Turning away from the cooked bacon strips dripping grease on their paper towel bedding, he walked to the bathroom. He hoped that she would come into the kitchen while he was away. He hoped that she would swig her juice in one gulp and quickly eat her share of the bacon and toast; and once finished, that she would quickly go out with the garbage of the early morning that would soon be picked up by the sanitation workers whom people crudely referred to as garbage men. He hoped that this could be done while he was in the bathroom and while his new bacon began to sizzle in the skillet. She knew this as much as one knew anything. She believed that it came to her intuitively without the use of her faulty senses that were capable of adulterating reality; or, if sensed, that it entered her consciousness ineffably similar to the passing dog that recognizes the pheromone spray of a much earlier dog. She did not mind. Non-romantic conclusions were non-confining. They were spring breeze declaring the end of winter. This was a beginning and an ending of a relationship within the space of 6 or 7 hours and she did not mind that at all. All relationships were the beginning of an end and the quicker expedited the better off she thought she would be.

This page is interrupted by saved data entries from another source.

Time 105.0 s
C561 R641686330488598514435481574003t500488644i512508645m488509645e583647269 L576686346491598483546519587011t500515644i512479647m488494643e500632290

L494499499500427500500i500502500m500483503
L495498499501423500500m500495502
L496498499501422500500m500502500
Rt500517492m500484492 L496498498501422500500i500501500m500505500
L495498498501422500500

She was in the bedroom dressing herself in a very faint light of early morning and she could not see him return from the bathroom to cook the last of his bacon where the strips shrank phallically in the heat. But from the smell she, of course, knew that was happening and she could imagine that he was analyzing their experience together in front of his skillet, and sinking into a void. She could guess this because he, like all humans, was incapable of reliving the frenzy through a precise memory of it; and he was now trying to find some sensibility in his voracious, self-consuming frenzy. She wanted to laugh out loud the way she had laughed out when they were in bed together and she seeing his body, less real in the darkness, become wholly stiff before her. Yes, she thought then scoffingly, he was a holy stiff. Now, kitchen-bound, he was no doubt using logic to create a sententious wallowing where the act was more hallowed in the past. She presumed that he was thinking back on his experiences with his wife and comparing this one without "love" to the separated wife's loving caresses. She thought about the way he looked ten minutes earlier scrambling around for his clothes that were by his bed in almost arthritic movements. Even as she slipped on her skirt, she still felt the same repulsion and indifference toward him because of this action. Certainly no friendship could ensue from this intimacy with the young assistant professor. It was always a bit disappointing for her, really, that physical intimacies were so gluttonously selfish and fully incompatible for caring relationships. She knew that reality every time she engaged in such activities and yet she somewhat inaccurately told herself that with each new sexual experience she acted like an innocent girl in her first sexual foray. Following a mirage, she told herself, was just an inane pitfall to being human, and only a fool was disappointed in human vulnerabilities-as slight as she told herself hers were.